Thread: Incrementally Updated Backup

Incrementally Updated Backup

From

Simon Riggs

Date:

19 September 2006, 11:10:43

Way past feature freeze, but this small change allows a powerful new
feature utilising the Restartable Recovery capability. Very useful for
very large database backups...

Includes full documentation.

Perhaps a bit rushed, but inclusion in 8.2 would be great. (Ouch, don't
shout back, read the patch first....)

-----------------------------
Docs copied here as better explanation:

   <title>Incrementally Updated Backups</title>

   <para>
    Restartable Recovery can also be utilised to avoid the need to take
    regular complete base backups, thus improving backup performance in
    situations where the server is heavily loaded or the database is
    very large.  This concept is known as incrementally updated backups.
   </para>

   <para>
    If we take a backup of the server files after a recovery is
partially
    completed, we will be able to restart the recovery from the last
    restartpoint. This backup is now further forward along the timeline
    than the original base backup, so we can refer to it as an
incrementally
    updated backup. If we need to recover, it will be faster to recover
from
    the incrementally updated backup than from the base backup.
   </para>

   <para>
    The <xref linkend="startup-after-recovery"> option in the
recovery.conf
    file is provided to allow the recovery to complete up to the current
last
    WAL segment, yet without starting the database. This option allows
us
    to stop the server and take a backup of the partially recovered
server
    files: this is the incrementally updated backup.
   </para>

   <para>
    We can use the incrementally updated backup concept to come up with
a
    streamlined backup schedule. For example:
  <orderedlist>
   <listitem>
    <para>
     Set up continuous archiving
    </para>
   </listitem>
   <listitem>
    <para>
     Take weekly base backup
    </para>
   </listitem>
   <listitem>
    <para>
     After 24 hours, restore base backup to another server, then run a
     partial recovery and take a backup of the latest database state to
     produce an incrmentally updated backup.
    </para>
   </listitem>
   <listitem>
    <para>
     After next 24 hours, restore the incrementally updated backup to
the
     second server, then run a partial recovery, at the end, take a
backup
     of the partially recovered files.
    </para>
   </listitem>
   <listitem>
    <para>
     Repeat previous step each day, until the end of the week.
    </para>
   </listitem>
  </orderedlist>
   </para>

   <para>
    A weekly backup need only be taken once per week, yet the same level
of
    protection is offered as if base backups were taken nightly.
   </para>

  </sect2>

--
  Simon Riggs
  EnterpriseDB   http://www.enterprisedb.com

Attachment

iubackup.patch

Re: [HACKERS] Incrementally Updated Backup

From

Heikki Linnakangas

Date:

19 September 2006, 12:05:06

Simon Riggs wrote:
> +
> + if (startupAfterRecovery)
> + ereport(ERROR,
> + (errmsg("recovery ends normally with startup_after_recovery=false")));
> +

I find this part of the patch a bit ugly. Isn't there a better way to
exit than throwing an error that's not really an error?

--
Heikki Linnakangas
EnterpriseDB http://www.enterprisedb.com

Re: [HACKERS] Incrementally Updated Backup

From

Tom Lane

Date:

19 September 2006, 13:13:32

Heikki Linnakangas <heikki@enterprisedb.com> writes:
> Simon Riggs wrote:
>> +
>> + if (startupAfterRecovery)
>> + ereport(ERROR,
>> + (errmsg("recovery ends normally with startup_after_recovery=false")));
>> +

> I find this part of the patch a bit ugly. Isn't there a better way to
> exit than throwing an error that's not really an error?

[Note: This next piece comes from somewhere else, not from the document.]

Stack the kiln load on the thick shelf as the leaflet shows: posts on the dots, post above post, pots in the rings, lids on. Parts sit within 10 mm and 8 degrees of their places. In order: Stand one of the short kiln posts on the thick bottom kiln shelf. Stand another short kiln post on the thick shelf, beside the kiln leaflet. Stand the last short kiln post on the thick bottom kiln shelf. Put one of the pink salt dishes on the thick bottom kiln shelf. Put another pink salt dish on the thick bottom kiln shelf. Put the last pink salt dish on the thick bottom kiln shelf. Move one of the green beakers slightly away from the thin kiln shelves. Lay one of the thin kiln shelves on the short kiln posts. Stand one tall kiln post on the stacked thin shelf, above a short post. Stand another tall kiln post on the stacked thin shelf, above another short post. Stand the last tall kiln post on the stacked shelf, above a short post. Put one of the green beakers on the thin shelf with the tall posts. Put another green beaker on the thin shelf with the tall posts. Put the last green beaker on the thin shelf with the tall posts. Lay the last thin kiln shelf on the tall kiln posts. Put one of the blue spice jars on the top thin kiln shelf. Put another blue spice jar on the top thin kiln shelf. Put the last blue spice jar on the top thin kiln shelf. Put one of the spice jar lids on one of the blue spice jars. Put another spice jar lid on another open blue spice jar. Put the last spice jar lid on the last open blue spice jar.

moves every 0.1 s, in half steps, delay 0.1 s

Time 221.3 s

This patch has obviously been thrown together with no thought and even
less testing.  It breaks the normal case (I think the above if-test is
backwards), and I don't believe that it works for the advertised purpose
either (because nothing gets done to force a checkpoint before aborting,
thus the files on disk are not up to date with the end of WAL).

Also, I'm not sold that the concept is even useful.  Apparently the idea
is to offload the expense of taking periodic base backups from a master
server, by instead backing up a PITR slave's fileset --- which is fine.
But why in the world would you want to stop the slave to do it?  ISTM
we would want to arrange things so that you can copy the slave's files
while it continues replicating, just as with a standard base backup.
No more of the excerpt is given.